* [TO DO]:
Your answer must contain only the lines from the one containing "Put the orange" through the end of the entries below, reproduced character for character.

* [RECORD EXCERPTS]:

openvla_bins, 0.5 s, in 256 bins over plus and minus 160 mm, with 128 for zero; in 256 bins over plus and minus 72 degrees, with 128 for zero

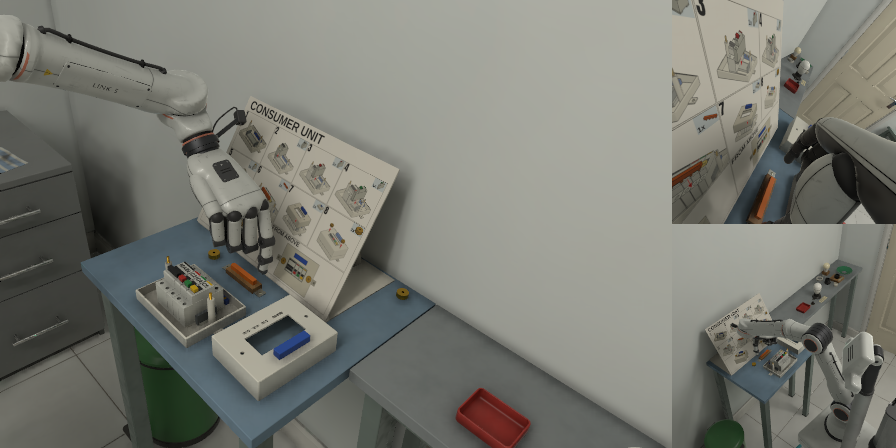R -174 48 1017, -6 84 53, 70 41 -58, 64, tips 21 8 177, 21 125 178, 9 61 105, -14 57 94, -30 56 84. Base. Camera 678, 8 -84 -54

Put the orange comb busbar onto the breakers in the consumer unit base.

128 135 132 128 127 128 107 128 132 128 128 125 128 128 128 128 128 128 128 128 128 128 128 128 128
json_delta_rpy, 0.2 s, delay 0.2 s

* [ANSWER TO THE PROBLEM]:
Put the orange comb busbar onto the breakers in the consumer unit base.

128 135 132 128 127 128 107 128 132 128 128 125 128 128 128 128 128 128 128 128 128 128 128 128 128
json_delta_rpy, 0.2 s, delay 0.2 s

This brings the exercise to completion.